Do soybeans need a nitrogen nudge?

Pushing the soybean to another yield level may require additional nitrogen. Ted Shambaugh is testing the theory on his family’s central-Illinois farm.

When it comes to soybean yield, TJ Shambaugh’s theory is the best defense is a good offense. “I try not to go overboard on inputs, but I don’t want to leave any yield out there that I might not be able to catch,” says Shambaugh, who farms with his family near Cerro Gordo, Ill.

With that in mind, Shambaugh put additional nitrogen (N) to the test in a 10-acre plot in 2014. He applied 10 gallons of 28% liquid nitrogen (30 pounds of actual N) at the R2 growth stage. It turned out to be a bumper year for soybeans in central Illinois. Shambaugh’s soybean yields came in around 72 bushels per acre (bpa) across the farm. However, he was somewhat surprised to find there wasn’t a hill of beans worth of yield difference between the acres that receive supplemental N and those that didn’t.

SET YIELD GOALS. Research studies show soil and fixed N are generally sufficient to supply N to 60 bpa. Nitrogen deficits tend to result when yields increase to 80 bpa and higher.

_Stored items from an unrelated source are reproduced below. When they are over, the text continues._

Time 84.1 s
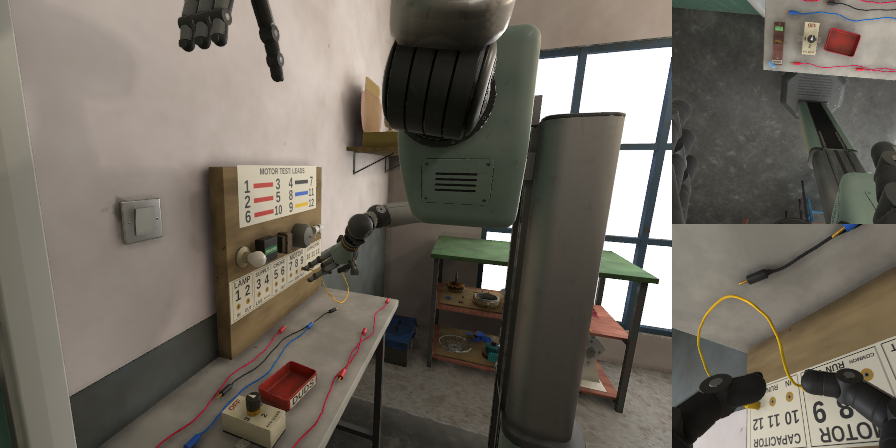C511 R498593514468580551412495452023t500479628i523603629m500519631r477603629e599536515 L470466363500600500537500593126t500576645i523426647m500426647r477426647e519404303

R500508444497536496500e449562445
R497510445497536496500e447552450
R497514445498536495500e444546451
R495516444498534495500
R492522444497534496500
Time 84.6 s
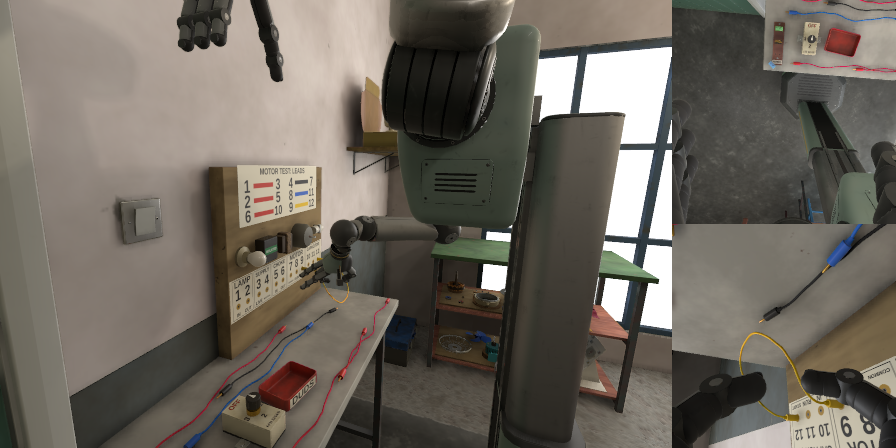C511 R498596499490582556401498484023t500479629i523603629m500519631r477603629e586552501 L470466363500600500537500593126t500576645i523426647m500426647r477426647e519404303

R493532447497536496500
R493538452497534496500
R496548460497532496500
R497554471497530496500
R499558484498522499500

University of Illinois physiologist Fred Below sees soybeans as an undertapped market. “Most of the people who win yield contests and grow 100-plus-bushel beans either have manure or they put nitrogen on them,” Below says.

Soybeans need 4 to 5 pounds of nitrogen to produce each bushel, and they only get 50 to 60% of their N from their nodules. The rest has to come from the breakdown of soil organic matter or from supplementation. That leaves a lot of potential yield in the field, but with soybean prices hovering under $9, adding N doesn’t always pencil out, Below adds.

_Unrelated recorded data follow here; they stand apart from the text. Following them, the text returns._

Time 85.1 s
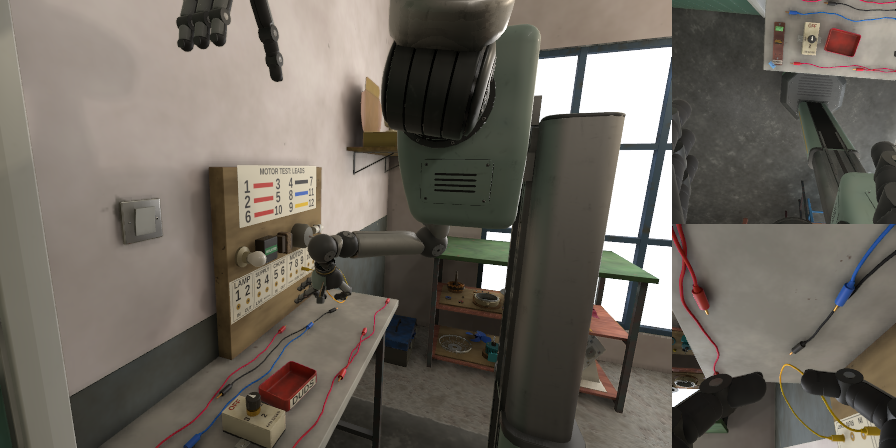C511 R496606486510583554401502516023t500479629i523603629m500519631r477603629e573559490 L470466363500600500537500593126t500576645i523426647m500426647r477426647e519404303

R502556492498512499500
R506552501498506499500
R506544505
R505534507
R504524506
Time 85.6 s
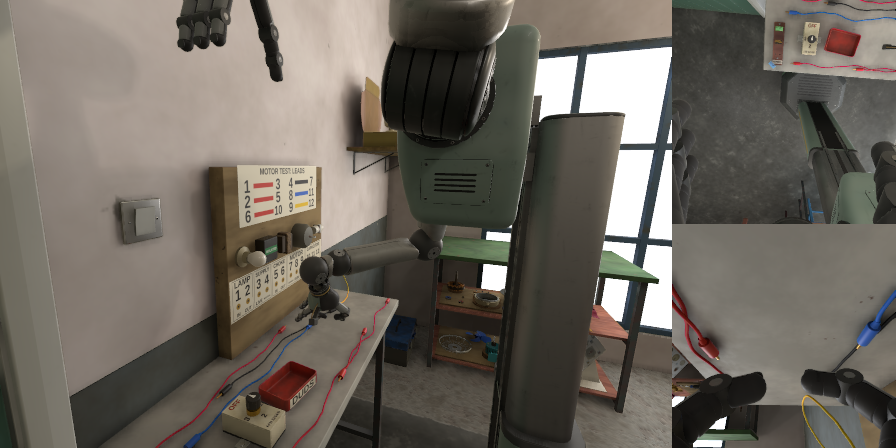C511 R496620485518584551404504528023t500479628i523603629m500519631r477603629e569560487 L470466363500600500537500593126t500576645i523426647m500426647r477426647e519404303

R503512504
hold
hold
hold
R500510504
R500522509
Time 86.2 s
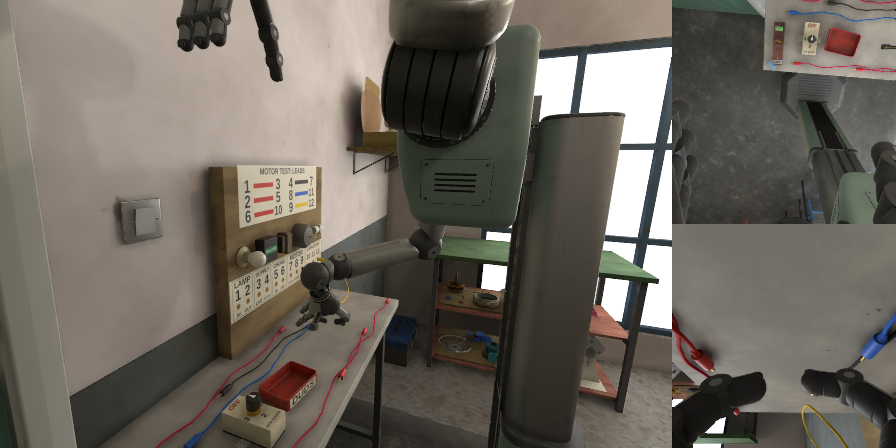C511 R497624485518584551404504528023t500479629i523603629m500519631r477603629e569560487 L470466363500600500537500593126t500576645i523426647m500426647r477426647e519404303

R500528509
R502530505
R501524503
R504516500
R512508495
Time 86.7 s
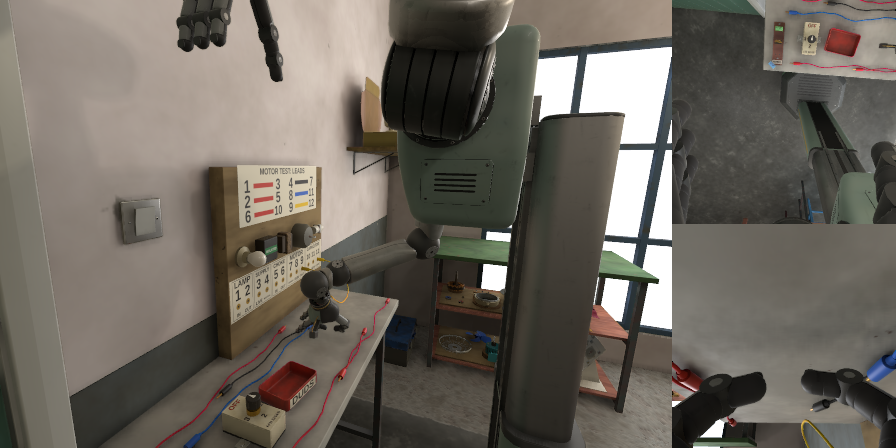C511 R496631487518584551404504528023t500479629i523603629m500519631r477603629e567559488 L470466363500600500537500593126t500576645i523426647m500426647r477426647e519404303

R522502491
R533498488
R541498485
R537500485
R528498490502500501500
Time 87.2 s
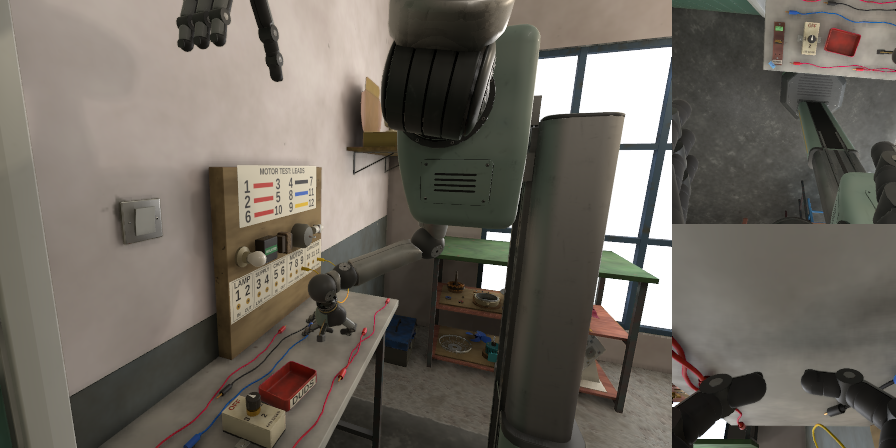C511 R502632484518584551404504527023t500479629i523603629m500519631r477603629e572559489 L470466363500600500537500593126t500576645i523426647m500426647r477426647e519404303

The good news for experimenters such as Shambaugh is that adding N is unlikely to ever ding yields. For the past two years, Below and his graduate students have run trials with seven different sources of N applied at 100 pounds to soybean fields at four different growing stages in three different locations around Illinois. “The results are fairly surprising­­—virtually never does N hurt yield,” he says. “The yield advantage ranges from no effect to an added 11.4 bushels. If I average everything—time, source and location—there was an average yield enhancement of 3.4 bushels.”

LESSONS LEARNED. “The results clearly have something to do with the condition of nodules to supply N at the time we apply,” Below says. Applying N early in the season to unstressed soybeans may make the soybean plant lazy and reduce N fixation, so timing is important. “My guess is if it’s cold and wet early, that’s the time you need to apply it early [preplant or V3] to your compromised nodules, and if there’s very high yield potential, you need to apply it in the reproductive stages,” Below explains.

Across all his trials, polymer-coated urea (ESN) worked the best, particularly for early applications at preplant or V3, Below says. Urea was another good performer, but Below recommends adding a urease inhibitor to minimize volatilization if you apply it in the reproductive stages. UAN and ammonia nitrate also performed well, but ammonium sulfate was the least effective source in his trials, he adds.

If you do choose to experiment with N in your soybean crop, make sure the rest of the crop’s needs are met. Below adds, “If you have something else limiting yield, like soil pH, nitrogen is not going to help you.”